I would like to congratulate Dr. Liang Zhu for defending his PhD in August 2018 and completing his doctoral dissertation “Balancing Security and Performance of Network Request-Response Protocols” in September 2018.
From the abstract:
The The Internet has become a popular tool to acquire information and knowledge. Usually information retrieval on the Internet depends on request-response protocols, where clients and servers exchange data. Despite of their wide use, request-response protocols bring challenges for security and privacy. For example, source-address spoofing enables denial-of-service (DoS) attacks, and eavesdropping of unencrypted data leaks sensitive information in request-response protocols. There is often a trade-off between security and performance in request-response protocols. More advanced protocols, such as Transport Layer Security (TLS), are proposed to solve these problems of source spoofing and eavesdropping. However, developers often avoid adopting those advanced protocols, due to performance costs such as client latency and server memory requirement. We need to understand the trade-off between security and performance for request-response protocols and find a reasonable balance, instead of blindly prioritizing one of them.
This thesis of this dissertation states that it is possible to improve security of network request-response protocols without compromising performance, by protocol and deployment optimizations, that are demonstrated through measurements of protocol developments and deployments. We support the thesis statement through three specific studies, each of which uses measurements and experiments to evaluate the development and optimization of a request-response protocol. We show that security benefits can be achieved with modest performance costs. In the first study, we measure the latency of OCSP in TLS connections. We show that OCSP has low latency due to its wide use of CDN and caching, while identifying certificate revocation to secure TLS. In the second study, we propose to use TCP and TLS for DNS to solve a range of fundamental problems in DNS security and privacy. We show that DNS over TCP and TLS can achieve favorable performance with selective optimization. In the third study, we build a configurable, general-purpose DNS trace replay system that emulates global DNS hierarchy in a testbed and enables DNS experiments at scale efficiently. We use this system to further prove the reasonable performance of DNS over TCP and TLS at scale in the real world.

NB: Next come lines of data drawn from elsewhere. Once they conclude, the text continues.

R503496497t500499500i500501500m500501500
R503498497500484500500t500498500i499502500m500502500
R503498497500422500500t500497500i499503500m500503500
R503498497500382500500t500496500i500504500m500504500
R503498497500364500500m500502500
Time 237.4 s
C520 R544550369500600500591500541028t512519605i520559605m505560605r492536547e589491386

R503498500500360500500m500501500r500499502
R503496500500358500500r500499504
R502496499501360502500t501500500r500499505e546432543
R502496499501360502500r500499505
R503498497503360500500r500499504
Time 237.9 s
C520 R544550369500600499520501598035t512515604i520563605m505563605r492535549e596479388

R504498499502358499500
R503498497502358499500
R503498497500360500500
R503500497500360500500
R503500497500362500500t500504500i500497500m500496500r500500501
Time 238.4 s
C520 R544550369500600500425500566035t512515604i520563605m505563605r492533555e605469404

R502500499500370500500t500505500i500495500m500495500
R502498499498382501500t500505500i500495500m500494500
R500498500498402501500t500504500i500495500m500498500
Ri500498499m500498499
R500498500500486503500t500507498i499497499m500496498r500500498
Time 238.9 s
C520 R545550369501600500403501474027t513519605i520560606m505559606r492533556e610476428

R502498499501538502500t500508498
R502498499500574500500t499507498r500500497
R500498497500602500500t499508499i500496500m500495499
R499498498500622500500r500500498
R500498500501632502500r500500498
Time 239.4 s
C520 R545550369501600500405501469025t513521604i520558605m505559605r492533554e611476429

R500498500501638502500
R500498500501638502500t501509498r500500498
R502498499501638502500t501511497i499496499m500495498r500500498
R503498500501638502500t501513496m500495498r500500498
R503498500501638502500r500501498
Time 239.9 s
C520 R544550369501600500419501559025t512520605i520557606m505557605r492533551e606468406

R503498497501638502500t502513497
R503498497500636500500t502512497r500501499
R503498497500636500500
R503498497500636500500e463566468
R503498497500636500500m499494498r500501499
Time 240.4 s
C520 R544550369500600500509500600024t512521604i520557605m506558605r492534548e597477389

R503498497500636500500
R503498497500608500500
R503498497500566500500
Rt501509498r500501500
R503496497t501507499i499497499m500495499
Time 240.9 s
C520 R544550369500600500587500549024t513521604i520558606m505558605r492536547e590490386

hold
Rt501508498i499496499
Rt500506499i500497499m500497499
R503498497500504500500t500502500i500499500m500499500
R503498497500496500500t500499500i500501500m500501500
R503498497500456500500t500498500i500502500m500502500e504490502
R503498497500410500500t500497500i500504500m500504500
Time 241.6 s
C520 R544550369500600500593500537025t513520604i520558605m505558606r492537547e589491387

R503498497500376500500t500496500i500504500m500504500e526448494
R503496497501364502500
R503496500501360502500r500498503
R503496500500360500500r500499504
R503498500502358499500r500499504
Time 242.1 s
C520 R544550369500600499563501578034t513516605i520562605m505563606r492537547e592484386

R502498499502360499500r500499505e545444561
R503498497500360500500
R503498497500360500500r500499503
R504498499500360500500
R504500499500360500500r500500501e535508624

In addition to supporting our thesis, our studies have their own research contributions. Specifically, In the first work, we conducted new measurements of OCSP by examining network traffic of OCSP and showed a significant improvement of OCSP latency: a median latency of only 20ms, much less than the 291ms observed in prior work. We showed that CDN serves 94% of the OCSP traffic and OCSP use is ubiquitous. In the second work, we selected necessary protocol and implementation optimizations for DNS over TCP/TLS, and suggested how to run a production TCP/TLS DNS server [RFC7858]. We suggested appropriate connection timeouts for DNS operations: 20s at authoritative servers and 60s elsewhere. We showed that the cost of DNS over TCP/TLS can be modest. Our trace analysis showed that connection reuse can be frequent (60%-95% for stub and recursive resolvers). We showed that server memory is manageable (additional 3.6GB for a recursive server), and latency of connection-oriented DNS is acceptable (9%-22% slower than UDP). In the third work, we showed how to build a DNS experimentation framework that can scale to emulate a large DNS hierarchy and replay large traces. We used this experimentation framework to explore how traffic volume changes (increasing by 31%) when all DNS queries employ DNSSEC. Our DNS experimentation framework can benefit other studies on DNS performance evaluations.